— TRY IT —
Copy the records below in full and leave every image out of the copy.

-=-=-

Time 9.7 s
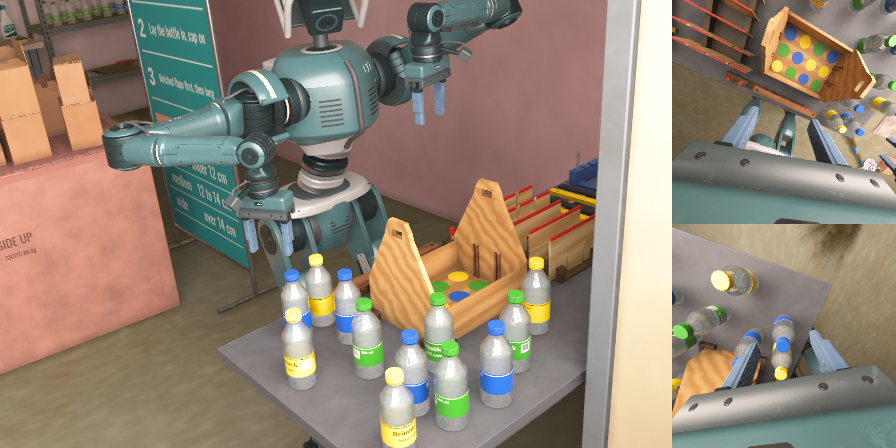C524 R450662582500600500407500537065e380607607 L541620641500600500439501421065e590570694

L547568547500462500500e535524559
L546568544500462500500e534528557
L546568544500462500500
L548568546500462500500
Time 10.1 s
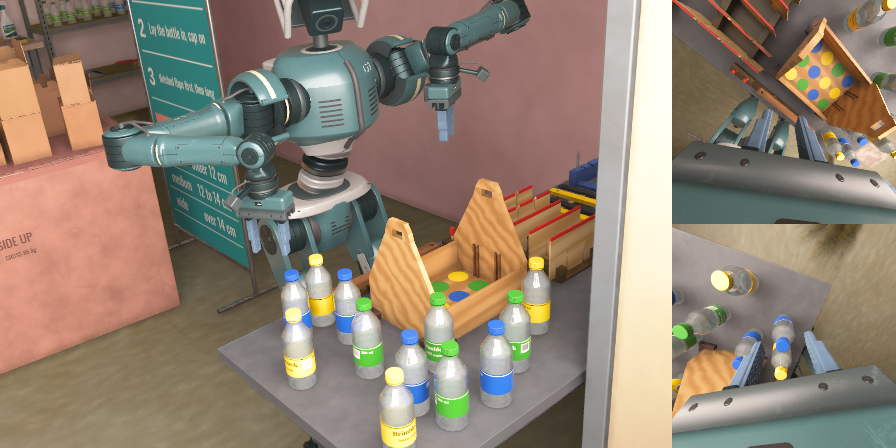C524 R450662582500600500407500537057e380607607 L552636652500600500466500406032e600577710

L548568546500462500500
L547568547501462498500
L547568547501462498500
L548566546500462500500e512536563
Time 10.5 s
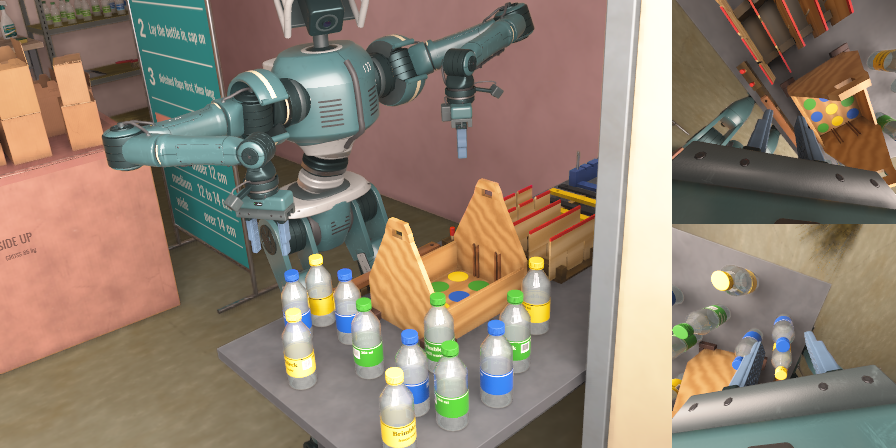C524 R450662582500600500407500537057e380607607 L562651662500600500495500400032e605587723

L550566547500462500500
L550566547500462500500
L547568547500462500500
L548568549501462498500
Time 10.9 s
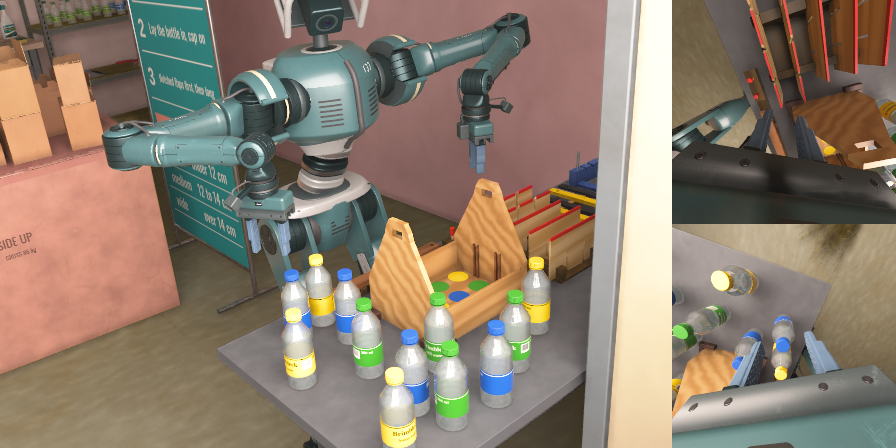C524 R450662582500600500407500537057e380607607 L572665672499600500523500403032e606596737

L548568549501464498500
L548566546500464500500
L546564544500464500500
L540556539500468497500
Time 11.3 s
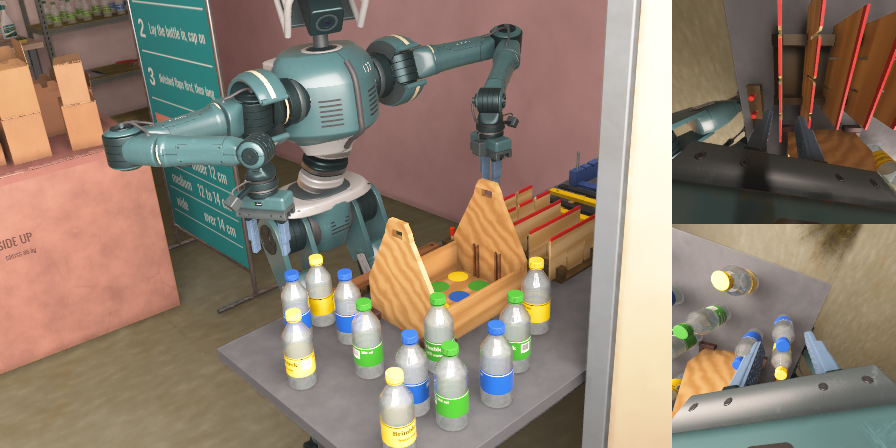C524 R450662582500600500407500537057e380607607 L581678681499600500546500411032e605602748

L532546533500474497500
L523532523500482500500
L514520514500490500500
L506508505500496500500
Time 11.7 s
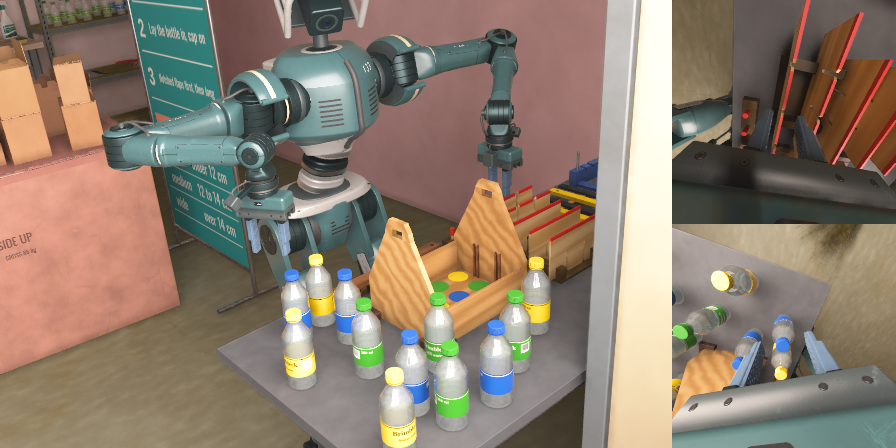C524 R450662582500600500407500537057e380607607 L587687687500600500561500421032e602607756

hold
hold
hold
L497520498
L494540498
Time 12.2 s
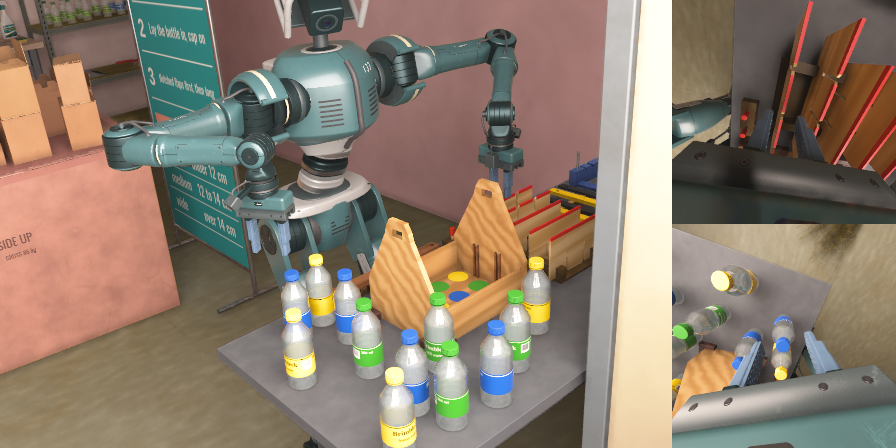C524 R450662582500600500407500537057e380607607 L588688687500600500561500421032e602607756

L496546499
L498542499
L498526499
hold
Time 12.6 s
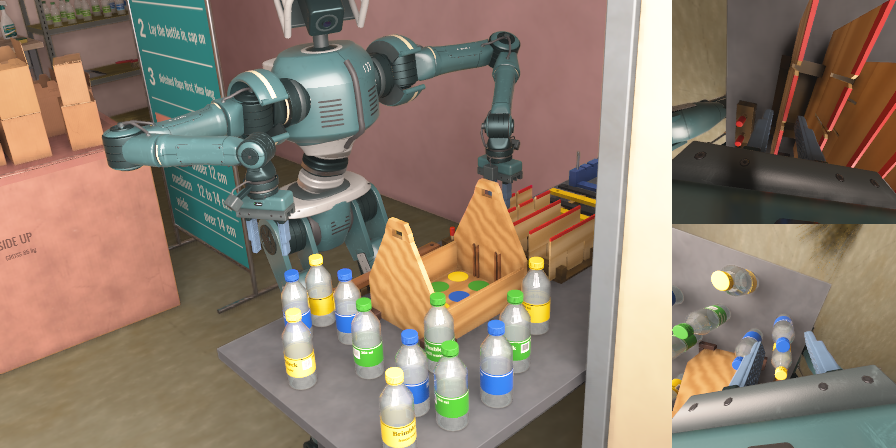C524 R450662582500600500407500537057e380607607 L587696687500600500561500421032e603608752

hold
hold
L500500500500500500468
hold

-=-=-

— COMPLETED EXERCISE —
Time 9.7 s
C524 R450662582500600500407500537065e380607607 L541620641500600500439501421065e590570694

L547568547500462500500e535524559
L546568544500462500500e534528557
L546568544500462500500
L548568546500462500500
Time 10.1 s
C524 R450662582500600500407500537057e380607607 L552636652500600500466500406032e600577710

L548568546500462500500
L547568547501462498500
L547568547501462498500
L548566546500462500500e512536563
Time 10.5 s
C524 R450662582500600500407500537057e380607607 L562651662500600500495500400032e605587723

L550566547500462500500
L550566547500462500500
L547568547500462500500
L548568549501462498500
Time 10.9 s
C524 R450662582500600500407500537057e380607607 L572665672499600500523500403032e606596737

L548568549501464498500
L548566546500464500500
L546564544500464500500
L540556539500468497500
Time 11.3 s
C524 R450662582500600500407500537057e380607607 L581678681499600500546500411032e605602748

L532546533500474497500
L523532523500482500500
L514520514500490500500
L506508505500496500500
Time 11.7 s
C524 R450662582500600500407500537057e380607607 L587687687500600500561500421032e602607756

hold
hold
hold
L497520498
L494540498
Time 12.2 s
C524 R450662582500600500407500537057e380607607 L588688687500600500561500421032e602607756

L496546499
L498542499
L498526499
hold
Time 12.6 s
C524 R450662582500600500407500537057e380607607 L587696687500600500561500421032e603608752

hold
hold
L500500500500500500468
hold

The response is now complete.